On Thursday, equity markets climbed in Europe as investors digested significant interest rate statements from the Bank of England (BoE) and the European Central Bank (ECB).
Despite a stronger pound, the FTSE 100 (FTSE) rose over 1.3% in London, while the CAC (FCHI) rose 1.2% in Paris and the Frankfurt DAX (GDAXI) increased 1.1%.
It happened as the Bank of England raised UK interest rates from 0.1% to 0.25% in an attempt to curb skyrocketing inflation. This was the first increase since the beginning of the coronavirus crisis.
At the same time, the European Central Bank agreed to keep interest rates steady in the face of growing inflation throughout the EU.
The Monetary Policy Committee (MPC) opted 8-1 to act, despite criticism from the International Monetary Fund (IMF), which warned against additional postponements. It also decided 9-0 to keep the level of quantitative easing at £895 billion ($1.2 trillion).
In November, inflation in the United Kingdom reached a 10-year peak of 5.1%, nearly twice the Bank of England's 2% goal, causing financial markets to expect the Monetary Policy Committee (MPC) to raise the cost of borrowing from near historic lows.

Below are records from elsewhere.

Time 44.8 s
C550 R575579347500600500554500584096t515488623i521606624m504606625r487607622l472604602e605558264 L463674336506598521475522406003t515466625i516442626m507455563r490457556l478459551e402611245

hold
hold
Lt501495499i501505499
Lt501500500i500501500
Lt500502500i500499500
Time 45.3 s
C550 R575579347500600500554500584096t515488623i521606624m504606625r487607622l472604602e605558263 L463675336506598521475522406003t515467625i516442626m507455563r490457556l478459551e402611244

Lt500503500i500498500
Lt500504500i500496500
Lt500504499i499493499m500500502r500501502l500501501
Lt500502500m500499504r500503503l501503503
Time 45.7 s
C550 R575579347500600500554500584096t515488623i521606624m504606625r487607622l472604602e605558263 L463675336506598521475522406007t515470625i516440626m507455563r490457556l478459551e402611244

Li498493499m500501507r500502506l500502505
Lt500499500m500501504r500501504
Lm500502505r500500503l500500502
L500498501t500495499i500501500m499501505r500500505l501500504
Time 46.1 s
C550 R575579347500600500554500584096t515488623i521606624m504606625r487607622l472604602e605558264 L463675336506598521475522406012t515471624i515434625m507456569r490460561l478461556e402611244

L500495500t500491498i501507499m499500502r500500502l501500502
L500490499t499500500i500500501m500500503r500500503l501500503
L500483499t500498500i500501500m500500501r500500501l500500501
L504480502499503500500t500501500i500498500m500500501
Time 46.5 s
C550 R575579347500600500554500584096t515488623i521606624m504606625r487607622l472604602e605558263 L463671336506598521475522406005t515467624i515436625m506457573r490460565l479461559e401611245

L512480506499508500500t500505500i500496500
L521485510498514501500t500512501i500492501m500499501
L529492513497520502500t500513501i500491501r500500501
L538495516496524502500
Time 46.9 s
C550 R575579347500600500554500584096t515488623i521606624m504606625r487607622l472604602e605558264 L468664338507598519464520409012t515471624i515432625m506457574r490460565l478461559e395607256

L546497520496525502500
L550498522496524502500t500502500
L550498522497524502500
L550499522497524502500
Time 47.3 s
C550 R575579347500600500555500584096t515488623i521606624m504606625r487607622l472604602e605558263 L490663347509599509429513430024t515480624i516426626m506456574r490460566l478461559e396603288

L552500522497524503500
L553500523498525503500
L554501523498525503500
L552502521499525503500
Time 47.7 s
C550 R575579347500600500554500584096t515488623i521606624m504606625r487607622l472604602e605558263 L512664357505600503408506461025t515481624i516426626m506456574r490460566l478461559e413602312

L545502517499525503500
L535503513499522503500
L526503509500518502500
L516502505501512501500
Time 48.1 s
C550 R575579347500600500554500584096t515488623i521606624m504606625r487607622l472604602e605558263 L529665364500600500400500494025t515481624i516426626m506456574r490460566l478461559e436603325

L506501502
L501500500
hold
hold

The pound sterling (GBPUSD=X) gained nearly a cent versus the US dollar due to the reports, reaching $1.335, a 0.7% increase. The currency has reached its record point in over two weeks.
Bank shares also rose that day, with Barclays (BARC.L) rising 3.8%, Lloyds (LLOY.L) jumping 4.6%, and HSBC (HSBA.L) increasing 4%.
More than that, business organizations are pressing the UK authorities to offer greater assistance to the hotel industry to overcome the effect of the Omicron variant.
Earlier this week, Chris Whitty, chief medical officer, advised people to limit their socializing weeks leading up to Christmas in order to avoid spreading the infection.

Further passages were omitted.